Afferro una tua mano per attirarti a me. Quando siamo talmente vicini da poter sentire sul mio viso il tuo respiro caldo, ti spingo contro il muro alle tue spalle. Ti accarezzo, sistemandoti una ciocca di capelli dietro l'orecchio e accostando il mio volto al tuo. Ti cingo il collo con una mano per immobilizzarti e ti parlo sfiorandoti le labbra. «Oggi dovrai sentirti una vera puttana. Superare i tuoi limiti. Far rizzare il cazzo di ogni maschio che incontrerai. Sarai eccessiva, oscena, porca. Voglio leggere la lussuria e il desiderio di te negli occhi di chiunque incontreremo. Questa città dovrà essere piena di uomini che si segheranno avendo le loro menti invase dal pensiero di te, mentre io ti avrò nuda tra le mie braccia pronta a farti riempire ogni buco. Per ventiquattr'ore non sarai nient'altro che una puttana, la mia puttana».

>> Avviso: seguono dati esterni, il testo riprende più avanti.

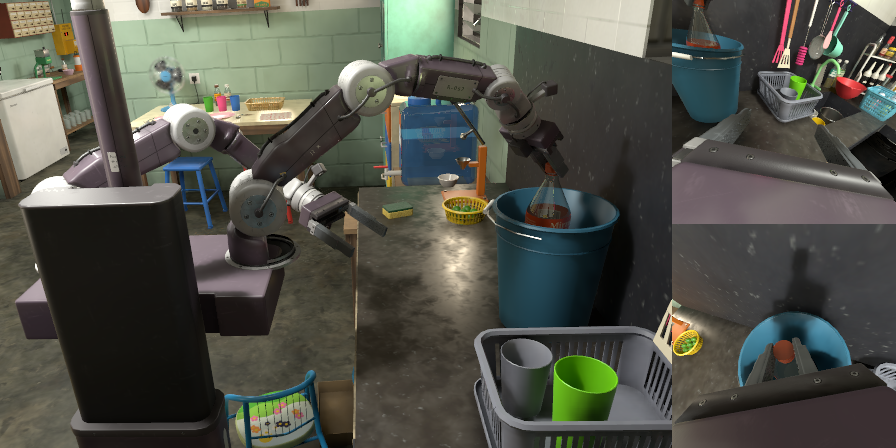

Non ti dò il tempo di ribattere che mi avvento sulla tua bocca schiusa. La mia lingua la invade cercando la tua, avvinghiandosi ad essa, in un bacio bagnato di saliva e bollente di desiderio. Non mi fermi mentre avverti la mia mano risalire lungo la tua coscia, portando con sé il tessuto della gonna. Il mio membro preme turgido contro il tuo pube, e i tuoi seni quasi esplodono compressi contro il mio torace. Ti lascio andare solo quando entrambi siamo senza fiato, con le labbra tumide e gli occhi accesi di voglia reciproca.
«Andiamo a casa tua», mi dici ansante.
«Non ancora», ti rispondo riprendendo fiato a mia volta.

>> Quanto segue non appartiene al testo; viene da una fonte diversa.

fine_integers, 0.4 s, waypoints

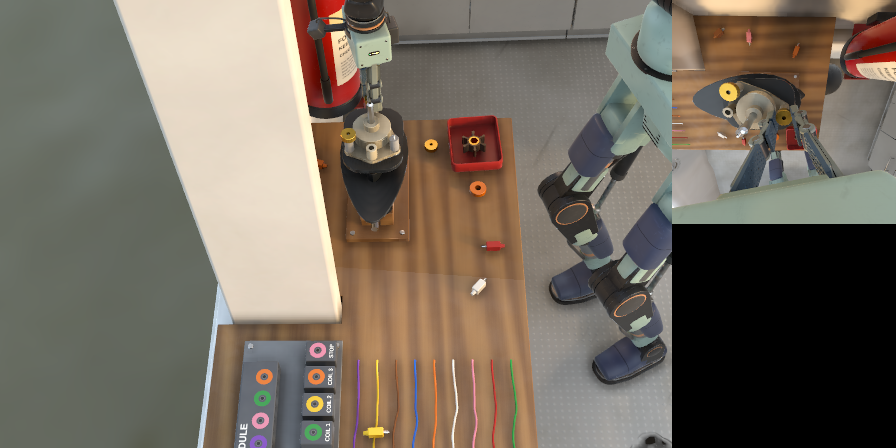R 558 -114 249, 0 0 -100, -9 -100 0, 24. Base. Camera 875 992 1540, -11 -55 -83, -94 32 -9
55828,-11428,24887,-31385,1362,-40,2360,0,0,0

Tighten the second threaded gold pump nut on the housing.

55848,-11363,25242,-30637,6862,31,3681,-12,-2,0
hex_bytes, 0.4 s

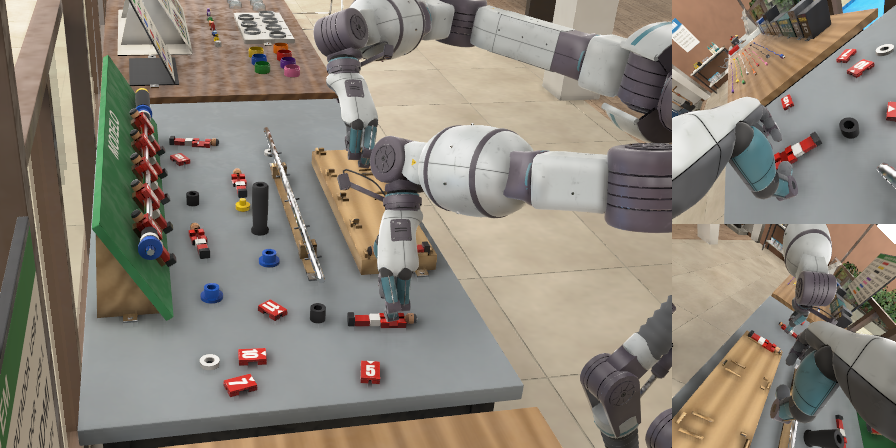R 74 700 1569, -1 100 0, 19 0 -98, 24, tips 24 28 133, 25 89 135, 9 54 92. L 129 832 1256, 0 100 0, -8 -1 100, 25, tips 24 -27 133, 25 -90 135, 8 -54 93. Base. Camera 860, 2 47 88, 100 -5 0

«Portami in un hotel, in un bosco, in un qualsiasi altro maledetto posto, andiamo dove ti pare... ma scopami, ti prego... non ne posso più, non resisto, ho troppa voglia».
Rido di gusto a quelle parole, sotto il tuo sguardo rabbioso. «Oh, piccola, non se ne parla. Sei ben lontana dal non poterne più. E a me non basta che tu abbia semplicemente voglia di essere scopata. Tu ne hai sempre voglia, mia piccola troia. Oggi dovrai essere sfinita dal desiderio prima di sentirmi dentro di te», ti sussurro, risalendo con le dita a cercare il tuo sesso caldo, gonfio e umido per le gocce che scivolano lungo la fessura fino a infrangersi sulle mie dita.
«Non hai idea di quanto ti odi in questo momento, razza di bastardo», ringhi mentre avverto le tue gambe allargarsi e le tue ginocchia cedere al mio tocco.
Allento la morsa sul tuo collo e con le dita cerco e stringo il tuo labbro inferiore. «Mi piace questa grinta. Conservala per questa notte», ti dico prima di darti un morso che ti strappa un lieve rantolo.
«Almeno uno dei due rischia di non arrivarci a stanotte», replichi dandomi un forte pizzico sul braccio.
Rido ancora. «Vieni, andiamo», ti dico poi, cercando per l'ennesima volta la tua mano.
«Dove?», chiedi lasciandoti guidare lungo il marciapiede.
«Con questa bella giornata, il minimo che possa fare è portarti a vedere il mare di qui».
«Ma a te non piace il mare».
«Io adoro il mare. E' la gente che ci va in massa a non piacermi. Ma questo periodo dell'anno dovrebbe essere propizio per chi detesta il caos».
«Il solito misantropo del cazzo», mi dici prendendomi in giro.
«Sempre. E fiero di esserlo», rispondo scherzosamente battendomi un pugno sul petto e facendoti montare in auto.
Mentre ci lasciamo alle spalle case e cemento, la tua voce accompagna quella di Donna Summer sparata a tutto volume dagli altoparlanti dell'autoradio.